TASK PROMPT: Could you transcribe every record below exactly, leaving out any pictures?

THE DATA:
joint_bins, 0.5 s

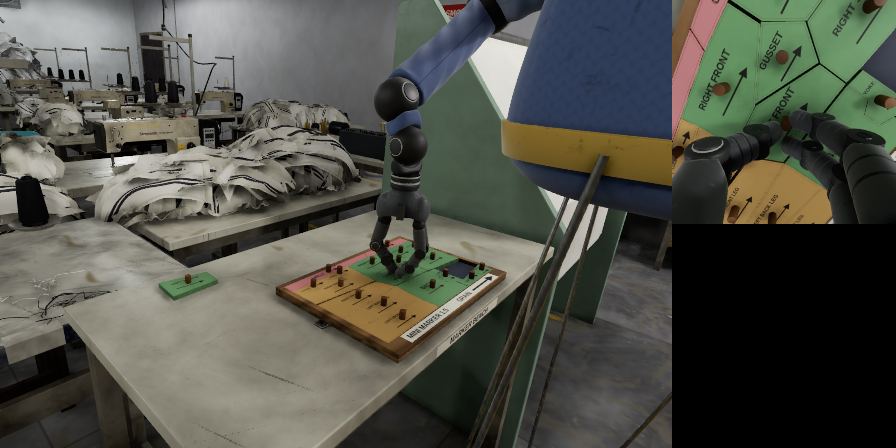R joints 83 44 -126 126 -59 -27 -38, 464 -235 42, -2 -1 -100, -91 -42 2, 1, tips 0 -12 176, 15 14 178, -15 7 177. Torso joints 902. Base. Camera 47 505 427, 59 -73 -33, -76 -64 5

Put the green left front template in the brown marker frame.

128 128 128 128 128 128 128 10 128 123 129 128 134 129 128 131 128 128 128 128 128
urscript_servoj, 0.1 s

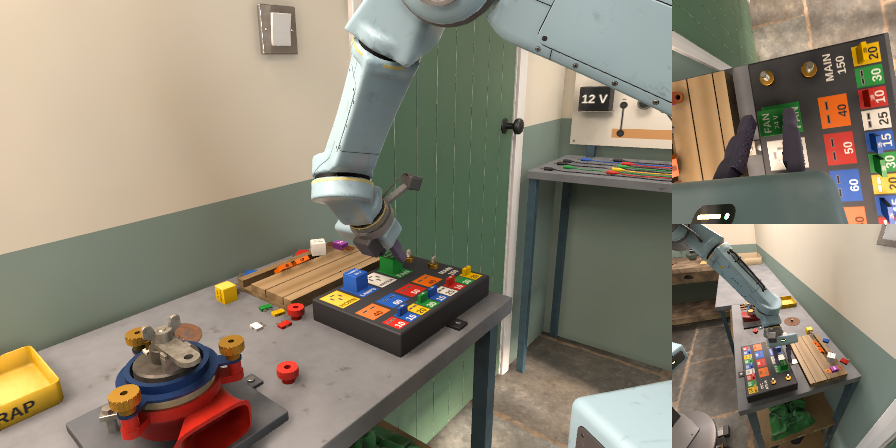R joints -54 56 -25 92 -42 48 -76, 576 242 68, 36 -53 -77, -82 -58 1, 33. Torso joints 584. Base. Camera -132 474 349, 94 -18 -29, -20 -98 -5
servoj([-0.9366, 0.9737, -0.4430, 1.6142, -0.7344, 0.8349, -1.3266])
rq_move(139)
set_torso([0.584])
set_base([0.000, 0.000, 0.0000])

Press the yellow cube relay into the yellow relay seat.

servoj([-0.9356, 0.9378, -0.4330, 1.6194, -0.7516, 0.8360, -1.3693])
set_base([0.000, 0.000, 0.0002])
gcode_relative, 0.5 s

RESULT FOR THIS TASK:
joint_bins, 0.5 s

R joints 83 44 -126 126 -59 -27 -38, 464 -235 42, -2 -1 -100, -91 -42 2, 1, tips 0 -12 176, 15 14 178, -15 7 177. Torso joints 902. Base. Camera 47 505 427, 59 -73 -33, -76 -64 5

Put the green left front template in the brown marker frame.

128 128 128 128 128 128 128 10 128 123 129 128 134 129 128 131 128 128 128 128 128
urscript_servoj, 0.1 s

R joints -54 56 -25 92 -42 48 -76, 576 242 68, 36 -53 -77, -82 -58 1, 33. Torso joints 584. Base. Camera -132 474 349, 94 -18 -29, -20 -98 -5
servoj([-0.9366, 0.9737, -0.4430, 1.6142, -0.7344, 0.8349, -1.3266])
rq_move(139)
set_torso([0.584])
set_base([0.000, 0.000, 0.0000])

Press the yellow cube relay into the yellow relay seat.

servoj([-0.9356, 0.9378, -0.4330, 1.6194, -0.7516, 0.8360, -1.3693])
set_base([0.000, 0.000, 0.0002])
gcode_relative, 0.5 s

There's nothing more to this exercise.